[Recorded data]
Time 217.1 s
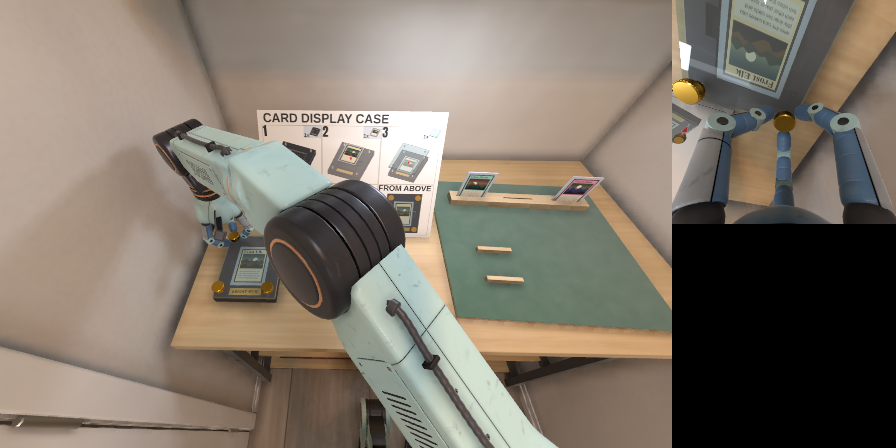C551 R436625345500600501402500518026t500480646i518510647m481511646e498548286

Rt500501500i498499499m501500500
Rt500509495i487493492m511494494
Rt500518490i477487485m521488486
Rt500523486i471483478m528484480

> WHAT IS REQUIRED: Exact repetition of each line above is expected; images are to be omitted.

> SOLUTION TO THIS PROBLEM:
Time 217.1 s
C551 R436625345500600501402500518026t500480646i518510647m481511646e498548286

Rt500501500i498499499m501500500
Rt500509495i487493492m511494494
Rt500518490i477487485m521488486
Rt500523486i471483478m528484480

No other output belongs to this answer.